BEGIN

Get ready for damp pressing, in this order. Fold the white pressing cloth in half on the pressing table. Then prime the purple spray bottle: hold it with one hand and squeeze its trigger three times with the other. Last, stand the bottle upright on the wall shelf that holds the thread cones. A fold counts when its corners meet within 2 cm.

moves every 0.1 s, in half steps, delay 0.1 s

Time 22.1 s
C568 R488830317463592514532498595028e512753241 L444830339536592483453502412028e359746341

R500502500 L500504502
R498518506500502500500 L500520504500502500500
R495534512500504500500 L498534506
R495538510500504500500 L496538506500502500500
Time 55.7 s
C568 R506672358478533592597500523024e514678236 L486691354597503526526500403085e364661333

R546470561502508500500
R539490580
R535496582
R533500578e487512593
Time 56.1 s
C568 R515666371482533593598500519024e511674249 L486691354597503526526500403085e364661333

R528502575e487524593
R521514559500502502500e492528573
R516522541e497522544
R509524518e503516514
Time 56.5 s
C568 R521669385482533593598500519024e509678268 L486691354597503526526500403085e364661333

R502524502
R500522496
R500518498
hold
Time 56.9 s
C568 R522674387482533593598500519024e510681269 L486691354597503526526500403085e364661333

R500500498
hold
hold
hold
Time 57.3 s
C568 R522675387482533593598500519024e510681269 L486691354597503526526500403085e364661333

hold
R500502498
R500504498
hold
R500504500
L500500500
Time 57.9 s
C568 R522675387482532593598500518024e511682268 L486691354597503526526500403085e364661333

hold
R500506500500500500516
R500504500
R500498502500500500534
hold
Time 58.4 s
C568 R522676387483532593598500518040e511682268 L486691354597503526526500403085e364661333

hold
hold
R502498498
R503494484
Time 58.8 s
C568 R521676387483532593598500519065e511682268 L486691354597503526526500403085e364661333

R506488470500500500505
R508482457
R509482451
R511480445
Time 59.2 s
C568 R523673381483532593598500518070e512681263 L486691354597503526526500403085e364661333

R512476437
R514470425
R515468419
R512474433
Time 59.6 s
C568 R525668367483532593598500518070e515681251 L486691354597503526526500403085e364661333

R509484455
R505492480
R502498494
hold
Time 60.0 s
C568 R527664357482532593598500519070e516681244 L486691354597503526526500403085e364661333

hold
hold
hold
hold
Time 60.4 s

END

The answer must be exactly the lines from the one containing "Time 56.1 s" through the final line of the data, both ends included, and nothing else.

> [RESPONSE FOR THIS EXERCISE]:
Time 56.1 s
C568 R515666371482533593598500519024e511674249 L486691354597503526526500403085e364661333

R528502575e487524593
R521514559500502502500e492528573
R516522541e497522544
R509524518e503516514
Time 56.5 s
C568 R521669385482533593598500519024e509678268 L486691354597503526526500403085e364661333

R502524502
R500522496
R500518498
hold
Time 56.9 s
C568 R522674387482533593598500519024e510681269 L486691354597503526526500403085e364661333

R500500498
hold
hold
hold
Time 57.3 s
C568 R522675387482533593598500519024e510681269 L486691354597503526526500403085e364661333

hold
R500502498
R500504498
hold
R500504500
L500500500
Time 57.9 s
C568 R522675387482532593598500518024e511682268 L486691354597503526526500403085e364661333

hold
R500506500500500500516
R500504500
R500498502500500500534
hold
Time 58.4 s
C568 R522676387483532593598500518040e511682268 L486691354597503526526500403085e364661333

hold
hold
R502498498
R503494484
Time 58.8 s
C568 R521676387483532593598500519065e511682268 L486691354597503526526500403085e364661333

R506488470500500500505
R508482457
R509482451
R511480445
Time 59.2 s
C568 R523673381483532593598500518070e512681263 L486691354597503526526500403085e364661333

R512476437
R514470425
R515468419
R512474433
Time 59.6 s
C568 R525668367483532593598500518070e515681251 L486691354597503526526500403085e364661333

R509484455
R505492480
R502498494
hold
Time 60.0 s
C568 R527664357482532593598500519070e516681244 L486691354597503526526500403085e364661333

hold
hold
hold
hold
Time 60.4 s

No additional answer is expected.